Coinbase is monitoring the purchases its users are making through their bitcoin accounts and is shutting down the accounts involved in transactions with suspicious websites.
Earlier, Coinbase began banning the accounts that have been used to send the digital currency to the gambling websites, including Seals with Clubs and Satoshi Dice, even though online gambling is legal today.
The move, which was taken in order to comply with anti-money laundering regulations, raised concerns that the company is tracking all the purchases made by the users even after the money has been withdrawn from their bitcoin wallets.
“I have been a long time coinbase customer, buying 1-3 times per month, I got an e-mail today saying they are banning me from using their services because of a ToS violation. I e-mailed them back to ask what the violations [were] and they told me that they have evidence that I used some of the BTC I bought for cannabis/cannabis seeds. They gave me a specific BTC transaction and said it was for drugs and wouldn’t listen to anything I had to say,” wrote Reddit user ‘White1ce’.
In fact, the problem is that the regulation, which is negatively accepted by the bitcoin users, is not aimed at protecting the consumers. It is, instead, is designed to improve control over the consumers’ expenditures for the benefit of the financial industry.
The account of another Coinbase user was banned after he allegedly sold bitcoins, bought on Coinbase, to LocalBitcoins.

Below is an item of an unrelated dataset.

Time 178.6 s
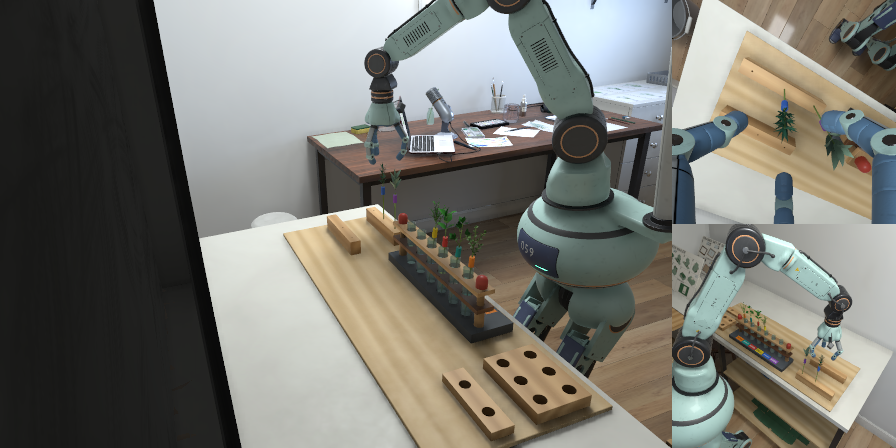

The user stated: “Because I buy a few bitcoins a week from Coinbase (although sometimes I will go months without buying any) I was flagged as having enough volume to potentially be a Money Services Business (MSB) and the Coinbase ‘compliance team’ mounted an investigation against me. They determined that ‘they have reason to believe’ I am selling Bitcoins on LocalBitcoins, even though they haven’t said what that reason is, and therefore are suspending my account.”
According to Coinbase, the company’s decision was taken in order to stay in accordance with the drug laws and federal anti-money laundering regulations. Still, it seems like the company went too far with its regulation, as it is not only monitoring the purchases made via the service, but is also tracing the users’ spending after they withdraw the coins from their wallets.